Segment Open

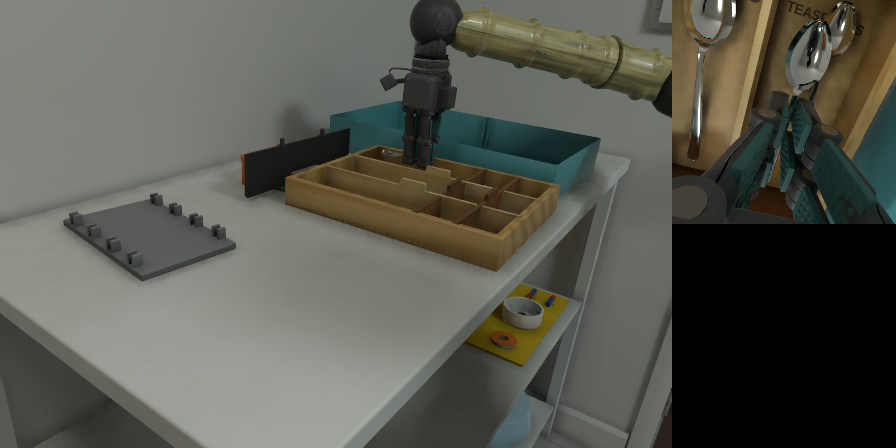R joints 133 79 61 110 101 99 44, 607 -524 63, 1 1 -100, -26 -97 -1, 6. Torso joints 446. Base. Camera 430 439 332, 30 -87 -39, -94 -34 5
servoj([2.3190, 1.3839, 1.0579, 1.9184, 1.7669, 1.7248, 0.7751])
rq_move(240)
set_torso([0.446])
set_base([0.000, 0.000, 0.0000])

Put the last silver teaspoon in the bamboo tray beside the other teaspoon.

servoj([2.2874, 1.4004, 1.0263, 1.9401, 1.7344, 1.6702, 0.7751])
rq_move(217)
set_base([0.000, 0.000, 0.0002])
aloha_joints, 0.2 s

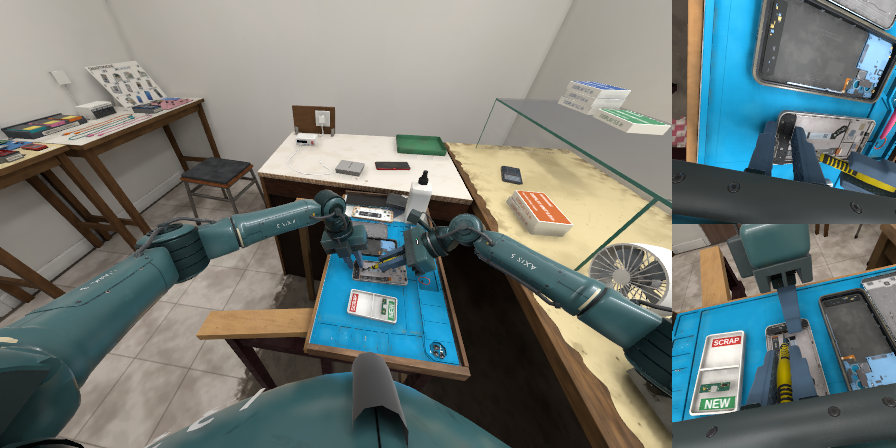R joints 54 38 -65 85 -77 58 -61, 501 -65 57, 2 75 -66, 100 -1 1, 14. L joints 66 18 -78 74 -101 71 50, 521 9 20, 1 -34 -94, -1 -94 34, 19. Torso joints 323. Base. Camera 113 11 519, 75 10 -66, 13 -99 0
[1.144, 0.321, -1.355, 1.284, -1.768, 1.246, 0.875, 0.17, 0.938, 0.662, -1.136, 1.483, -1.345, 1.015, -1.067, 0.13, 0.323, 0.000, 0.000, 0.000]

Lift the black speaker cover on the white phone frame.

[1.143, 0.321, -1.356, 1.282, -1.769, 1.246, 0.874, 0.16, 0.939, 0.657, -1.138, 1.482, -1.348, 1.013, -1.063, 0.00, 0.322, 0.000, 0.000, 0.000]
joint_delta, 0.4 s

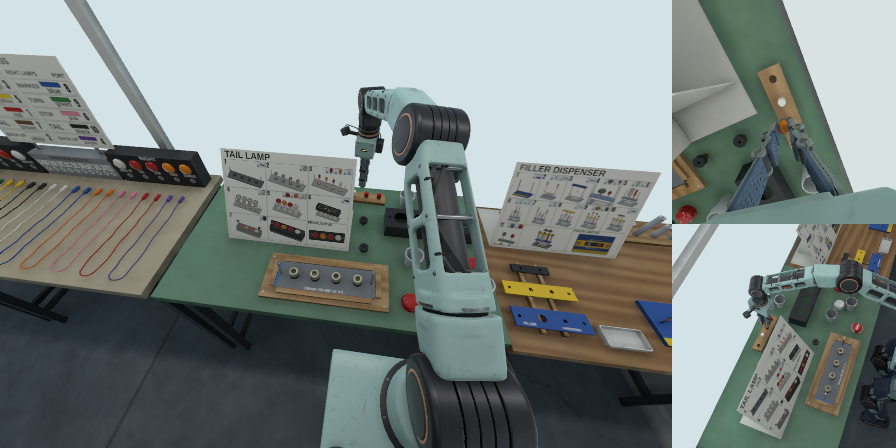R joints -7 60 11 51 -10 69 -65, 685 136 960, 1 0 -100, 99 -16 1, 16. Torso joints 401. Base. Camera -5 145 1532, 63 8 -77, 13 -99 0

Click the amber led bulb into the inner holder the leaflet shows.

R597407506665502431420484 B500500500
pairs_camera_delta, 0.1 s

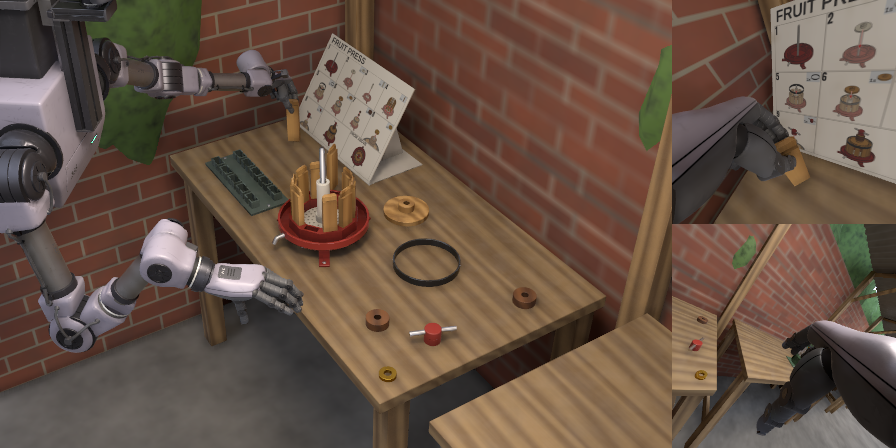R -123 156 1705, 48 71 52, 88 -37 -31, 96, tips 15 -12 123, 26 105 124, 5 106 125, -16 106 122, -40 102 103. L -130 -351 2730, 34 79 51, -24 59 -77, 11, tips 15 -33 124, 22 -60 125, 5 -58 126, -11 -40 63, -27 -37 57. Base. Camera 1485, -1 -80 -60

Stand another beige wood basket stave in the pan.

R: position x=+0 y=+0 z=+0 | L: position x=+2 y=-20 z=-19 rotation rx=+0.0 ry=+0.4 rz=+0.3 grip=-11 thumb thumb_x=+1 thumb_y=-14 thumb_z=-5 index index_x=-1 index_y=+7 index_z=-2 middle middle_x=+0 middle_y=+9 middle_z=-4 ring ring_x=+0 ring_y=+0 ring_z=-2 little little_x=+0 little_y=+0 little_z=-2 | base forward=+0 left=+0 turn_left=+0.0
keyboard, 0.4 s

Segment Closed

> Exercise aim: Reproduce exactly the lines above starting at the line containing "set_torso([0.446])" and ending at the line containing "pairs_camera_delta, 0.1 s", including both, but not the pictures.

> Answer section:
set_torso([0.446])
set_base([0.000, 0.000, 0.0000])

Put the last silver teaspoon in the bamboo tray beside the other teaspoon.

servoj([2.2874, 1.4004, 1.0263, 1.9401, 1.7344, 1.6702, 0.7751])
rq_move(217)
set_base([0.000, 0.000, 0.0002])
aloha_joints, 0.2 s

R joints 54 38 -65 85 -77 58 -61, 501 -65 57, 2 75 -66, 100 -1 1, 14. L joints 66 18 -78 74 -101 71 50, 521 9 20, 1 -34 -94, -1 -94 34, 19. Torso joints 323. Base. Camera 113 11 519, 75 10 -66, 13 -99 0
[1.144, 0.321, -1.355, 1.284, -1.768, 1.246, 0.875, 0.17, 0.938, 0.662, -1.136, 1.483, -1.345, 1.015, -1.067, 0.13, 0.323, 0.000, 0.000, 0.000]

Lift the black speaker cover on the white phone frame.

[1.143, 0.321, -1.356, 1.282, -1.769, 1.246, 0.874, 0.16, 0.939, 0.657, -1.138, 1.482, -1.348, 1.013, -1.063, 0.00, 0.322, 0.000, 0.000, 0.000]
joint_delta, 0.4 s

R joints -7 60 11 51 -10 69 -65, 685 136 960, 1 0 -100, 99 -16 1, 16. Torso joints 401. Base. Camera -5 145 1532, 63 8 -77, 13 -99 0

Click the amber led bulb into the inner holder the leaflet shows.

R597407506665502431420484 B500500500
pairs_camera_delta, 0.1 s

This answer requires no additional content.